Bei der Premiere in Emmen hat Alt-Bundesrat Ueli Maurer einen Vergleich zwischen dir und Tell gezogen. Du seist ein moderner Tell, ein Kämpfer gegen die Obrigkeit. Gemeint waren die Innerschweizer Kantone, die deinen Film deiner Meinung nach nicht genügend unterstützt haben. Was ist da abgelaufen?
Das ist eine lange Geschichte. Man hat mir vorgeworfen, mein Dossier sei nicht professionell.
Du prangerst auch das Schweizer Fernsehen an.
Das ist eine weitere Groteske, die da abgelaufen ist. Mein Projekt wurde zuerst nicht einfach abgelehnt. Ich habe mein Drehbuch den Wünschen entsprechend umgeschrieben, doch es wurde trotzdem abgelehnt. Der Grund für die immer negativere Haltung ist mir völlig schleierhaft, vermutlich aber schlichte Rechthaberei. Am Ende bescheinigte man uns, ein antiquiertes Frauenbild zu vermitteln. Sämtliche Rollen seien schlecht gespielt und die Qualität des Films so lausig, dass man es auf SRF niemals zeigen werde. Wer unseren Film sieht, wird den SRF-Realitätsverlust sofort erkennen.
Zurück zu deinem Film. Am Ende wird der Jäger Tell (Tellen) zum einsamen Wolf. War es von Anfang klar, dass du selber die Hauptrolle übernimmst?
Das war überhaupt nicht klar. Ich wollte vermeiden, dass man sagt: Ich wäre so eingebildet, auch noch Tell zu sein. Der Tell sollte schon ein Innerschweizer sein, ein Deutscher sollte ihn nicht spielen. Das käme nicht gut. Die Suche hier und dort brachte nichts. Andere haben mich dann überredet, die Rolle selber zu übernehmen.

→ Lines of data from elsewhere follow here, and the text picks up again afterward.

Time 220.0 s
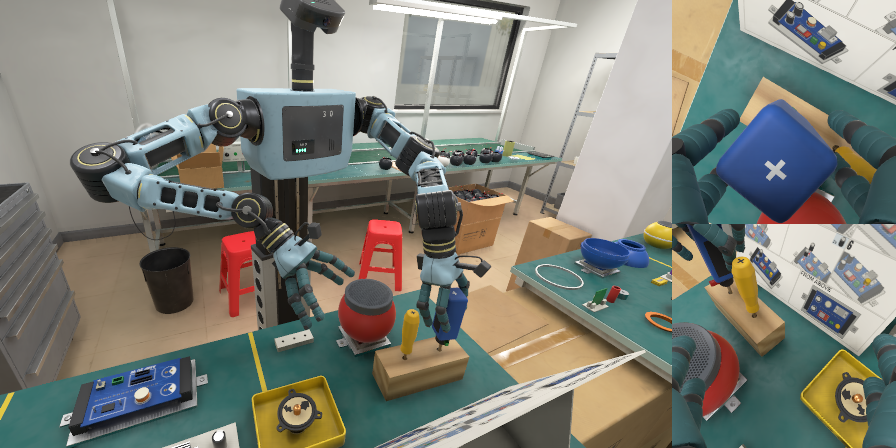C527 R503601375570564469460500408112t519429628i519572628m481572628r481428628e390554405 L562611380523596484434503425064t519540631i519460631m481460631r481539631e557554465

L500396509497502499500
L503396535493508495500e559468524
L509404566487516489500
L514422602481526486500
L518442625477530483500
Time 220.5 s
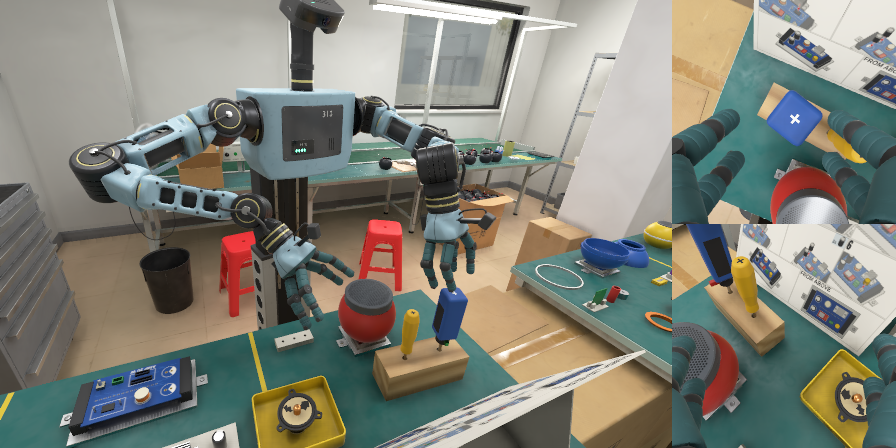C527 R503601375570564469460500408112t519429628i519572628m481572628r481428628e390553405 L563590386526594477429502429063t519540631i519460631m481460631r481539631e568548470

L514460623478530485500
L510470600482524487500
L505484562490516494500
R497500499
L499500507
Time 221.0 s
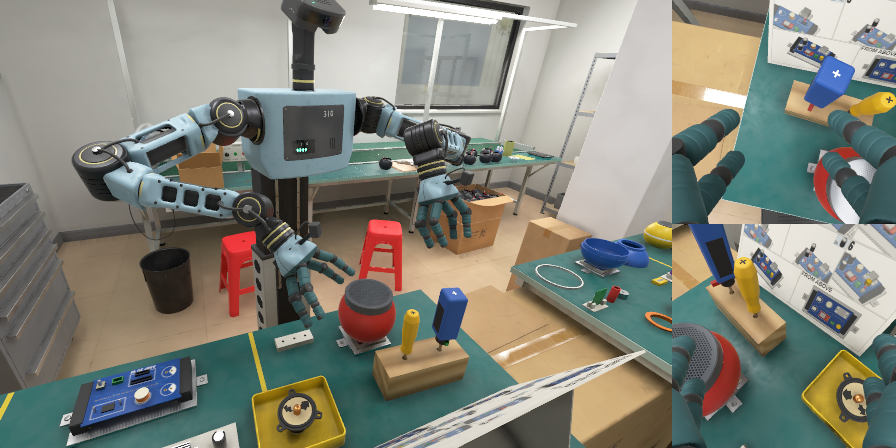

Dein Film bietet Historie und Abenteuer, Action und Legende. Wie würdest du deinen Film definieren?
Ein Drama.
Der Film ist bodenständig, sehr irdisch, obwohl es Hinweise auf Überirdisches gibt, etwa als der Weisse Hirsch auftaucht und Tells Frau Heiki die Natur beschwört…
Ich behaupte nicht, dass Heiki diesen Sturm heraufbeschwört hat, aber man kann es so interpretieren. Und der Weisse Hirsch ist ein Symbol für Kraft, die Tell innewohnt. Er ist ihm schon als Kind begegnet.
Wo fanden die Dreharbeiten 2018/19 statt?
Überwiegend in Obwalden. Da gibt s noch geile Wälder. Ausserdem in Graubünden, Innenaufnahmen in Schloss Hallwyl und in der Ostschweiz.
Dir als Musiker ist die Musik im Film wichtig. Bisweilen tönte es etwas schottisch, war der Dudelsack dabei?
Das war die Sackpfeife. Die Eidgenossen sind mit Sackpfeifen in die Schlacht gezogen. Dazu kommen im Film Leier, Schalmei und Geige. Das waren Instrumente, die dazumal gespielt wurden, auch wenn das heute irisch oder schottisch erscheinen mag.